Particularmente, o presidente regional do PSD, Antonio João Hugo Rodrigues, disse que prefere entrar no “ônibus” do senador Delcídio do Amaral (PT), contrapondo-se assim à proposta feita por André de entregar as vagas de vice e a suplência do Senado aos partidos  aliados.

Além de tomar uma posição antecipada em torno da sucessão estadual -- até porque as convenções para homologação de candidaturas ocorrerão somente em junho do ano que vem -- Antônio João, classificou de absurda a proposta do governador.  “O ônibus do senador Delcídio tem muito espaço para os aliados”, disse Antônio João, citando o Senado e as vagas de vice e suplente. 

Para analistas, ainda é prematuro desenhar um cenário apontando adversários e aliados na corrida sucessória estadual diante dos últimos acontecimentos registrados no País.

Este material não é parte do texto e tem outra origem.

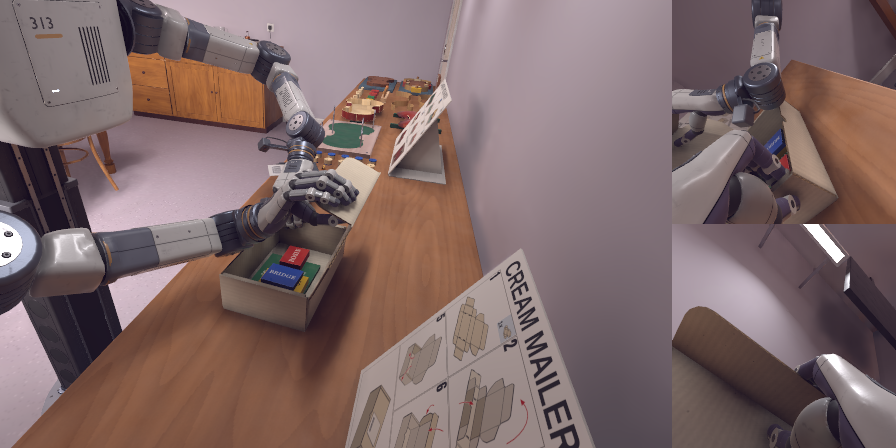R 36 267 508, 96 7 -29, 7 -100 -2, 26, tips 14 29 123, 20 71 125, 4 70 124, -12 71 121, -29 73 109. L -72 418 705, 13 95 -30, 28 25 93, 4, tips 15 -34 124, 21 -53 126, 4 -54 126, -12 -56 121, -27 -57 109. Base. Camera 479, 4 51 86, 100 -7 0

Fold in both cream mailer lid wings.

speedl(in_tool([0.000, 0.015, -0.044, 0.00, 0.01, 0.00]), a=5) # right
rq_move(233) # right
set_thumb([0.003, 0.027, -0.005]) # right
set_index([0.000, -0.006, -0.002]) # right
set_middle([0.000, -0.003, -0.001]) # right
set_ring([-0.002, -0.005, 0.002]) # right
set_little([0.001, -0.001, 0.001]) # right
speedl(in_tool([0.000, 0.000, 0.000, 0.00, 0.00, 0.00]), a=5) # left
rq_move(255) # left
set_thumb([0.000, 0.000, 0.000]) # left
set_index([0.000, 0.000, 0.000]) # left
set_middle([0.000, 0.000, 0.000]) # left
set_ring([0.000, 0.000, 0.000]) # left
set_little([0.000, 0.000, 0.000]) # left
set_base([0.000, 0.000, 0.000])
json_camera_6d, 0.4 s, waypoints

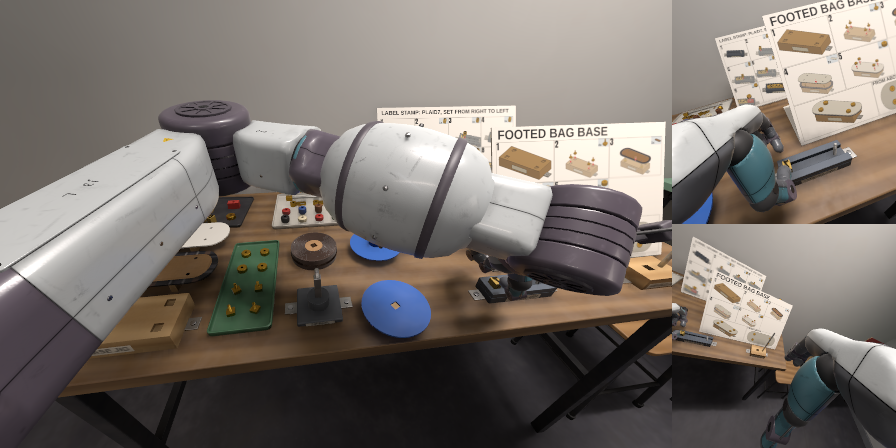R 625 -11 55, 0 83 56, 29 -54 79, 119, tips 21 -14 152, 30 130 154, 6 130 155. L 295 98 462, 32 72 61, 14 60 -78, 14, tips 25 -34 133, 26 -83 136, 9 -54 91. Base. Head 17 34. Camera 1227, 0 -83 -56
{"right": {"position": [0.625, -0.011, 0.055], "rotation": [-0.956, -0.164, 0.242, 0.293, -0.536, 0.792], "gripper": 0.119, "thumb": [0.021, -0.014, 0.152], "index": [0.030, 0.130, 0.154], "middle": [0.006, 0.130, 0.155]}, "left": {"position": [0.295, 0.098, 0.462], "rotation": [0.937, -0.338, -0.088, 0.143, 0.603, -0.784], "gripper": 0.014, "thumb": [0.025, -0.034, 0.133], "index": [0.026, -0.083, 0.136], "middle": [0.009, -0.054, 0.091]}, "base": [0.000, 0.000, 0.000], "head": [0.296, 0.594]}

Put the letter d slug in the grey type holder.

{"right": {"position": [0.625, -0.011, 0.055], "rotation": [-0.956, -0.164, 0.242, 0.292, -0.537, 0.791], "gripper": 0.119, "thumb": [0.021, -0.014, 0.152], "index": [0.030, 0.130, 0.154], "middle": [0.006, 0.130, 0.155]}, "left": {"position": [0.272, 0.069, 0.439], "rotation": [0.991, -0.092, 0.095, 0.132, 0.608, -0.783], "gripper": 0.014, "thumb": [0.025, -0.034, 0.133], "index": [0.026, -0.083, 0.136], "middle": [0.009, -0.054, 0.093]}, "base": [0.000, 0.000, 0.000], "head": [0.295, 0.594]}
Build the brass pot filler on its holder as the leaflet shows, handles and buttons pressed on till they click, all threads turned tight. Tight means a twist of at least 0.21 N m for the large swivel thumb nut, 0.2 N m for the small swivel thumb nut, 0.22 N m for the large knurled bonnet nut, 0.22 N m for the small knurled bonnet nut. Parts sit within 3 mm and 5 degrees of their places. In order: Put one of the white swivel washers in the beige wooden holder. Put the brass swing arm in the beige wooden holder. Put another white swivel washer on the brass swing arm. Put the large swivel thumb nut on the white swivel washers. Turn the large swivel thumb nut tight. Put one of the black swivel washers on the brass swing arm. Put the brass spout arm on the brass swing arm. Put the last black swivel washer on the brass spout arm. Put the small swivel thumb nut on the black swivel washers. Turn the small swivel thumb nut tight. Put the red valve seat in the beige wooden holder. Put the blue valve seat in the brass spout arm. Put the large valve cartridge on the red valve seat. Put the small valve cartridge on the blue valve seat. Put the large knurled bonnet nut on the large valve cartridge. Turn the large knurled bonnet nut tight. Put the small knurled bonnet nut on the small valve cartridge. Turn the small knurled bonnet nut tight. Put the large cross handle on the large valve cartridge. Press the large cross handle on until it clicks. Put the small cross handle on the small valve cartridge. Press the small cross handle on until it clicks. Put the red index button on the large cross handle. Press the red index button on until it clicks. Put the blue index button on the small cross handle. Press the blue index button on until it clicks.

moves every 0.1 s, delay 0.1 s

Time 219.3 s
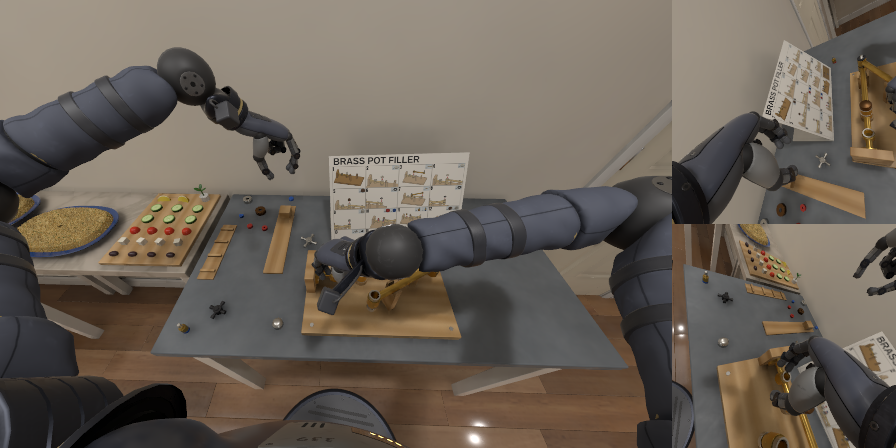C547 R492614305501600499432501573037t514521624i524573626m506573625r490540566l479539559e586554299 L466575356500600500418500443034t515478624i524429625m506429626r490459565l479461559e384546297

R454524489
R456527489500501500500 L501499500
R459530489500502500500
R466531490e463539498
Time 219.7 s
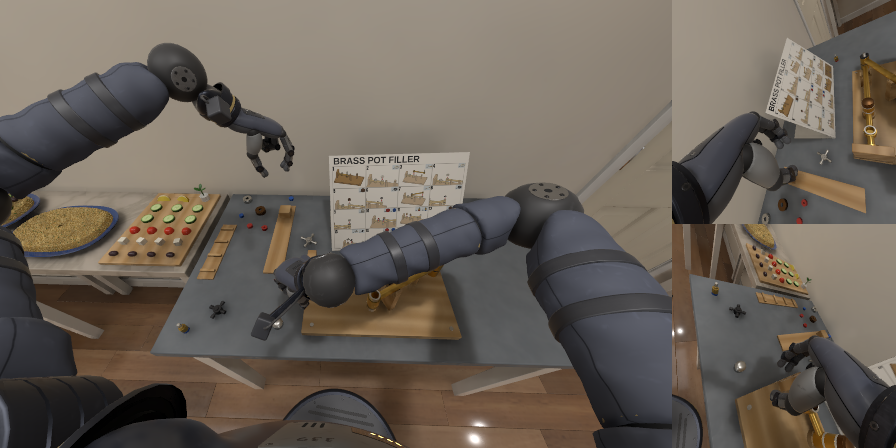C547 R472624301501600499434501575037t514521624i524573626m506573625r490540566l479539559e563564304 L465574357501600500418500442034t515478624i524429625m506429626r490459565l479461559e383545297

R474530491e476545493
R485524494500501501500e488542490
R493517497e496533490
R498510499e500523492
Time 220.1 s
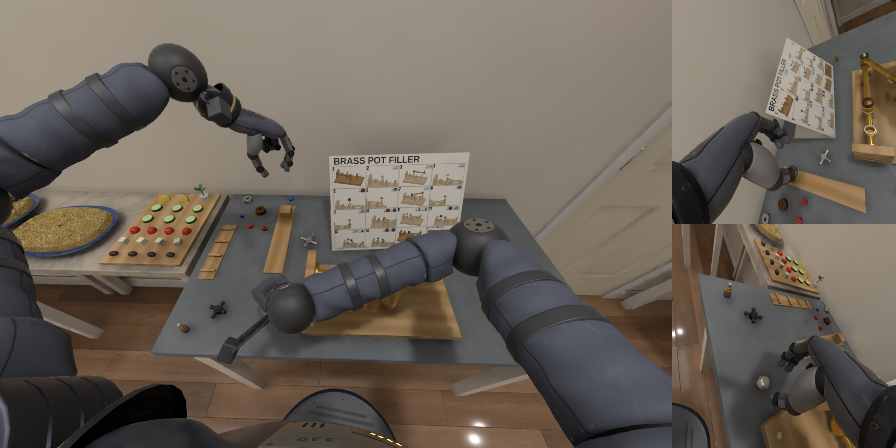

Além do mais, as cúpulas nacionais do PT e do PMDB, entre outros partidos, ainda procuram se situar após as manifestações populares ocorridas recentemente e que abalaram a estrutura do governo da presidente Dilma Rousseff.

QUEDA

Na prática, há interpretações de que a queda de popularidade da presidente Dilma colocará em risco a costura de alianças nos principais centros brasileiros.  De acordo com pesquisa divulgada pela CNT (Confederação Nacional do Transporte), Dilma teve uma queda de 22,9 pontos na popularidade de seu próprio governo.

Ocorre que a queda de popularidade da presidente impôs um freio na costura de alianças para sua reeleição em vários estados.